Я хочу остановиться на одном важном аспекте вопроса «Кто говорит?» – индивидуальности. В современной культуре слишком легко изобразить речь как индивидуальную игру одного из участников академического рынка, которая, в зависимости от спроса, может быть либо услышана либо проигнорирована. Несколько героических голосов – ярким примером здесь служит Фуко – уже сами стали каноническими и дали другим слова, чтобы нарушить молчание, которое, как казалось, было наложено практиками эмпирических дисциплин. Тем не менее, даже на академическом рынке есть другие причины для того, чтобы ответ на вопрос «Кто говорит?» становился все более индивидуальным и даже личным. Одна из них – это разрушение мета-нарратива и таких интеллектуальных проектов, которые надолго удерживали внимание всех исследователей в пределах одной дисциплины. Теперь у историков науки не принято говорить о приближении к «границе объективности», у гражданских историков – об «истории англоговорящих народов» или «подъеме рабочего класса в Англии», а у историков идей – об истории как «примечаниях к Платону». Радикальные историки больше не говорят о «диалектике истории», а либералы – о прогрессе в результате «реформ». Из-за того, что такие мета-нарративы потеряли убедительность, академическая история только выиграла. Ведь альтернатива великим темам – это частные и локальные события, писать о которых возможно, только если центральным предметом исследования становятся эмпирические подробности. Результат – такая история, которую пишут для самих себя академические историки, озабоченные стандартами исследования первоисточников. Именно эти стандарты, согласно которым исторические высказывания получают свое значение из соотнесения референций высказывания с прошлым, более всего прочего определяли голос в магистральной истории, а позднее также в истории науки и интеллектуальной истории.

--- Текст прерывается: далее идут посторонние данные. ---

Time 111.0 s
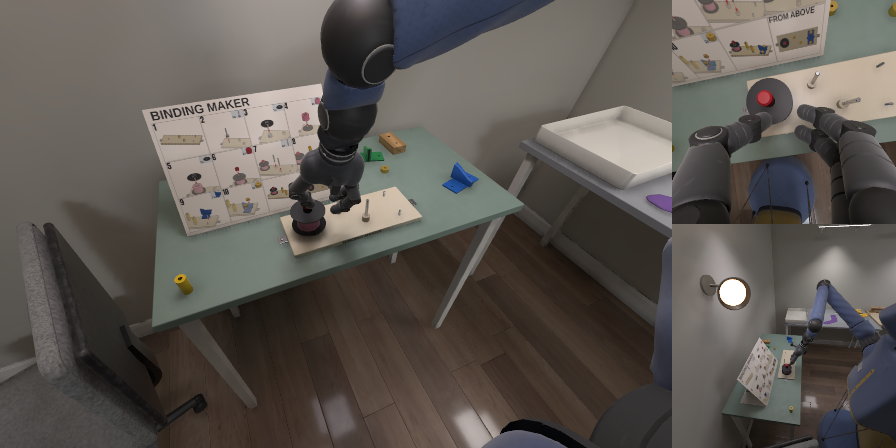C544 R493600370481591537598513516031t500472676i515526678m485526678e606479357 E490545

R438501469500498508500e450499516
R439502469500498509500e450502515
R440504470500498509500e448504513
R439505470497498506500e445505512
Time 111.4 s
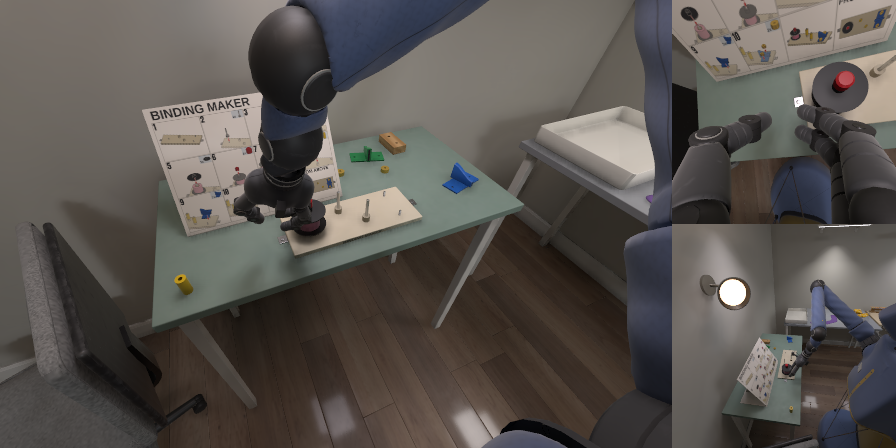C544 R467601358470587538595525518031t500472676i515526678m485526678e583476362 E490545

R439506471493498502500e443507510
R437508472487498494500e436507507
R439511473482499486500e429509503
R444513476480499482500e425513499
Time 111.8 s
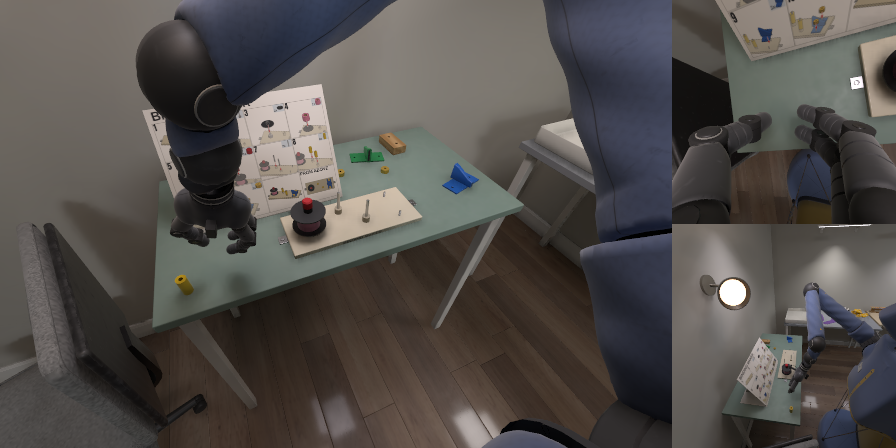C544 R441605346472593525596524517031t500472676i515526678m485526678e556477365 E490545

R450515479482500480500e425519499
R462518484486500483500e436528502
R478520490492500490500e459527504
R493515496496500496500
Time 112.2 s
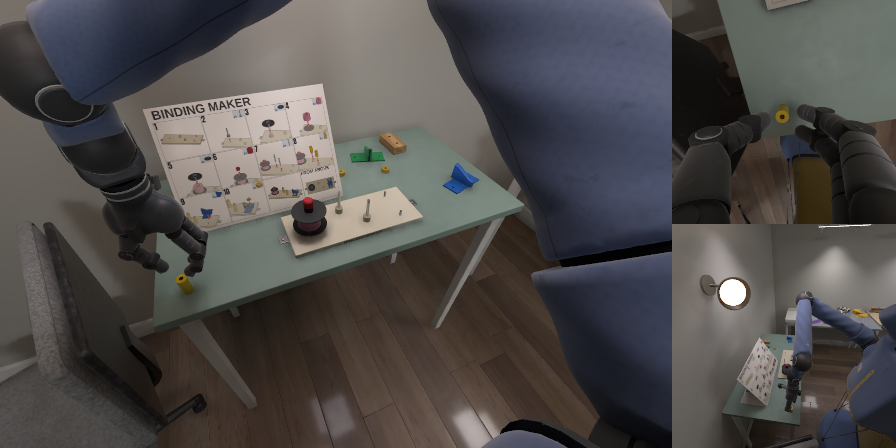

Без господствующего мета-нарратива речь, чтобы быть чем-то большим, чем простой набор утверждений (как вошедший в поговорку список сданного в прачечную белья – метафора, лучше всего, по утверждению скептиков, подходящая для описания конечного результата работы историка), должна быть превращена в нарратив актом индивидуальной воли. Эта «воля», конечно же, руководствуется рядом нарративных

 

 

– 11 –

 

образцов, но каждый образец имеет небольшую область приложения и аудиторию. Всеобъемлющих стандартов, на основе которых можно было бы судить о значении какого-либо частного образца, не существует. Решение о том, какую историю рассказать, нужно принимать каждый раз заново.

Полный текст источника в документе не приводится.